There are three wonderful young women, two of them young first mothers, in my neighborhood who have revived (for the fourth time) The Cold Spring Park Neighborhood Association (CSPNA). I have never done anything for this group because I always considered it a Whitepeople's Property Protection Association. But these three are great. They work like beavers on youth employment, athletics, and scholarship projects which, as you know, are among my enthusiasms. The neighborhood social events they organize are genuinely fun (which these affairs almost always are not). They are optimistic, up-beat, and energetic.

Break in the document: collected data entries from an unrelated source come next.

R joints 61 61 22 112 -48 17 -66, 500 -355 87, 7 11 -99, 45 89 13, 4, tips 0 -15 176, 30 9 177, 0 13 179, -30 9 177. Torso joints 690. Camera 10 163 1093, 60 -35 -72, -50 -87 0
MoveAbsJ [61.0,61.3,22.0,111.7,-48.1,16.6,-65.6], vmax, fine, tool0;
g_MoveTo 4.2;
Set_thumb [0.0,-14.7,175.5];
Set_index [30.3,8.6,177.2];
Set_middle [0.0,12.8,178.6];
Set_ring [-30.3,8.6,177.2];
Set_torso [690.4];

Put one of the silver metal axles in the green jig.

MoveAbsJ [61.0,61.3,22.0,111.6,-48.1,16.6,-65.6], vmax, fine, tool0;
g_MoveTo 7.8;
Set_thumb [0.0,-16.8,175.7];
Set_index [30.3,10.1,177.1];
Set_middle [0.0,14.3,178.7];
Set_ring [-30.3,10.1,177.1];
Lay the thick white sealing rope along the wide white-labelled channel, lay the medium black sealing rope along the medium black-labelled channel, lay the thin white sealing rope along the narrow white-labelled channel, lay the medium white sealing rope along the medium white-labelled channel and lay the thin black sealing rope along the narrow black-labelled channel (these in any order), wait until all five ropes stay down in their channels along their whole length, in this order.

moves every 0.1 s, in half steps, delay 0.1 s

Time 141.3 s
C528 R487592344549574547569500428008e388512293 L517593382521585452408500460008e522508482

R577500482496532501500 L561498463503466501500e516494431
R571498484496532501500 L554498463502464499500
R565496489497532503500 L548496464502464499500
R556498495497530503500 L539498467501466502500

They are very smart and very pretty (which counts).

So this is what we're doing, Annie:

We're conducing a Neighborhood Survey of all residents to determine the organization's priorities.

One of the nine otherwise predictable categories is "Voter Participation". One of the "Partner Organizations" is PartyAndVote.org, the Milwaukee affiliate of the affiliate of The Democracy Project, its Local One.

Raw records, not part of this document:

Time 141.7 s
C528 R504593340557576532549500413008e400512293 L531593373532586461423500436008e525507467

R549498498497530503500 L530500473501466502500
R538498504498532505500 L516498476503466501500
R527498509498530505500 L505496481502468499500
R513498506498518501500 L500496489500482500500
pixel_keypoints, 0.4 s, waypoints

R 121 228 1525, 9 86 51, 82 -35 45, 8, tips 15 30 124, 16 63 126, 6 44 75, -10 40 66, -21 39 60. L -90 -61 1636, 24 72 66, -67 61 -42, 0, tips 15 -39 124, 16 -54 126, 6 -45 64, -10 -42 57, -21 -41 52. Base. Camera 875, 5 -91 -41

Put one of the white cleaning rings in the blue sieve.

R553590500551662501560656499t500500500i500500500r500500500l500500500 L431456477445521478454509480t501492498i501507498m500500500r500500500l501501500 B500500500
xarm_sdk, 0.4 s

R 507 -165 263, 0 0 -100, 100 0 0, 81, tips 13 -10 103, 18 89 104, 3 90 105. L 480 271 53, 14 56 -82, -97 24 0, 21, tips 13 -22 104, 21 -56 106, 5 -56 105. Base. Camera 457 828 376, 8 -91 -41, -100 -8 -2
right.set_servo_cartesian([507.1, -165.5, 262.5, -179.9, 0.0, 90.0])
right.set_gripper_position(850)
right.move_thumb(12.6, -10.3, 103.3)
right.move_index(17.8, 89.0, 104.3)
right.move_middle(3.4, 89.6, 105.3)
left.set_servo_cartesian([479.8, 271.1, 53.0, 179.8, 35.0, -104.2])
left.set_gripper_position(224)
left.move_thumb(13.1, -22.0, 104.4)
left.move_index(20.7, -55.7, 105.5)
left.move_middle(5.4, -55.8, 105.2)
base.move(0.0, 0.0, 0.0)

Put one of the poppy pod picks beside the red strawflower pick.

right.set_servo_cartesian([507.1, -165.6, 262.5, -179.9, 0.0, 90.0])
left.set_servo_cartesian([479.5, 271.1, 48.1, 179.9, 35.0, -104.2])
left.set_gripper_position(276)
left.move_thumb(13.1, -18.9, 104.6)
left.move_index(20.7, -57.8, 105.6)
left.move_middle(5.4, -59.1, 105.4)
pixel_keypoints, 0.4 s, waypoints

We are identifying who, among the neighborhood's two thousand residents, thinks "Voter Participation" is a #1, #2, or #3 priority.

Among those people, we will invite them to conduct a neighborhood (second) canvass for PartyAndVote.org, and see if we can sign up at least eight, and maybe so many as twelve, in each ward, including candidates to run for ward leader in each ward.

Annie, I think you and I should run for ward leaders in our respective wards. This would not only rattle the lazy elected officials we share; it would give us credentials to ask others to do what we're willing to do.

What do you think?

John

Ralph: As our most energetic Republican partner, what do you think? (I have eight Republicans in our neighborhood, in two different wards, willing to serve on a PartyAndVote.org bi-partisan committee.)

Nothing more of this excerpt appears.